Automating Simple Intern Work
After the restaurant test, I tried something more work-related:
“Find 20 popular crypto influencers on YouTube, collect their LinkedIn profiles and email addresses, and put it all into an Excel sheet.”
The first few minutes were genuinely impressive. Operator opened a browser, searched for finance influencers, and started collecting info. But soon, the issues began:
- Poor search strategy: Instead of searching YouTube directly, it used Bing as the primary source—leading to irrelevant or outdated results. A human would obviously start on YouTube itself, where bios and contact links are listed. Operator didn’t.
- Hallucinations: Operator started inventing LinkedIn profiles and email addresses. Some contact details were completely fictional and didn’t exist anywhere online. If I had blindly used this data, I would’ve ended up with a long list of useless—or even damaging—leads.
- Speed issues: Scrolling, clicking, and typing took several seconds per action. After 20 minutes, it had only found 10 influencers—and much of the data was incorrect. A manual search would’ve been faster and far more accurate.
In short: if Operator were an intern, I’d thank them politely… and never hire them again.
Operator as a Personal Shopper
Next, I tested something that often takes up unnecessary time: online shopping for basic things. So I gave Operator this task:
“Order a pack of coffee and a USB-C to USB cable from a major Dutch webshop.”
At first, things went well. Operator searched for the products, added them to the cart, and went to the checkout page. Then came the issues:
- No payment handling: Operator couldn’t process payment or ask me to step in. So the order remained incomplete.

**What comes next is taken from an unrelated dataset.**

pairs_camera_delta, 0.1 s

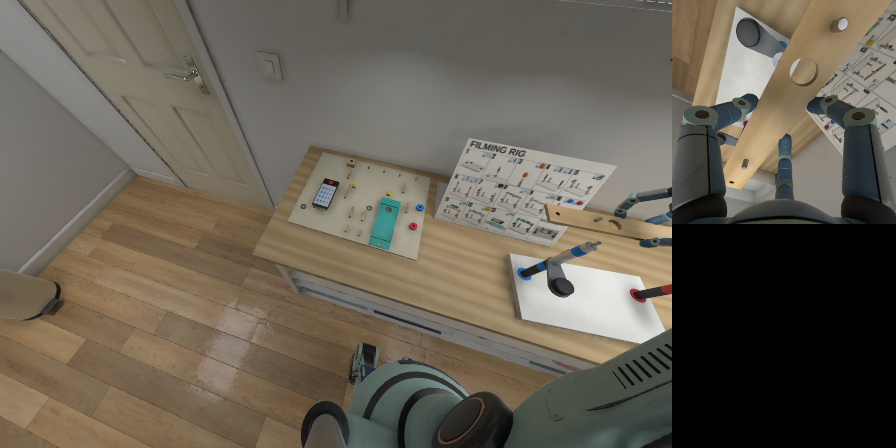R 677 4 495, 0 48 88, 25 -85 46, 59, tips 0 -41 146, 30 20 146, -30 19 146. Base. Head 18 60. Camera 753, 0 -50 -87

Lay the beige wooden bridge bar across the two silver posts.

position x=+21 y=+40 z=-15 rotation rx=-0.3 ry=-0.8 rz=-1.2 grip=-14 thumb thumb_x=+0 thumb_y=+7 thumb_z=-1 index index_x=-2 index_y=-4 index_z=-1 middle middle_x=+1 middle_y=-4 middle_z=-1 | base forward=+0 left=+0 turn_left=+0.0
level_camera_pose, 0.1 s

- Wrong product match: It selected a USB-C cable, even though I had specifically asked for a USB-C to USB cable.
- Ignored error messages: When a product was out of stock, Operator didn’t try alternatives. A human would intuitively pick another brand or size—but Operator just stopped.

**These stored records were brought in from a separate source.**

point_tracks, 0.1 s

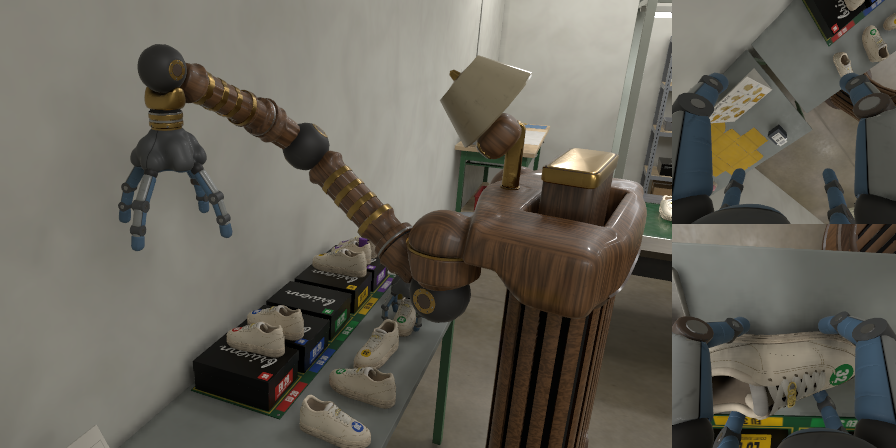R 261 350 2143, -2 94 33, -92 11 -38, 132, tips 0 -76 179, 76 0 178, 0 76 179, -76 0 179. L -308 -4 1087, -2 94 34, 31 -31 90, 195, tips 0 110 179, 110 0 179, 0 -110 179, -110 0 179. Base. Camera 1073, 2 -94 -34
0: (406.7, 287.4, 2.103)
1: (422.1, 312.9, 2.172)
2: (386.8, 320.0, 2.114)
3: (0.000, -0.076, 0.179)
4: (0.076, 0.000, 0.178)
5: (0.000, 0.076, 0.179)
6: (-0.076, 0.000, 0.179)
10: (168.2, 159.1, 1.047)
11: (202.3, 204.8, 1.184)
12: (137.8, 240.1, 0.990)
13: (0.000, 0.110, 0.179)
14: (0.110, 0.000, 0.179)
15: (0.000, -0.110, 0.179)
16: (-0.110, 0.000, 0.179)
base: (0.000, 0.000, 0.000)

The result: a half-filled cart and a purchase I still had to complete manually.
Booking Flights at Lightning Speed?
Lastly, I tried the example OpenAI itself often gives: booking a flight. I travel frequently, so I was hopeful. But again, it fell short.
It did, however, show me what Operator is good at: handling simple, repetitive tasks—like placing the same weekly order from the same supplier.
But anyone who has booked a flight knows how many steps are involved. How many choices there are. How useful it is to see if flights are cheaper a few hours earlier. Then there’s seat selection (which varies across planes), meal preferences, luggage options—you name it.
Despite its shortcomings, I still believe Operator has real potential. This is only the first version, and OpenAI will undoubtedly improve its speed and accuracy. Just compare the first version of GPT to what we have today.
Affordable alternatives like DeepSeek could also make this technology more accessible. Other players like Google (with Project Mariner) and Anthropic (with their own Computer Use AI) are working on similar systems. That competition means we’ll likely see even more powerful AI agents soon.
For now? It’s an impressive demo—but not a gamechanger. My job is safe… for now. But ask me again in a year.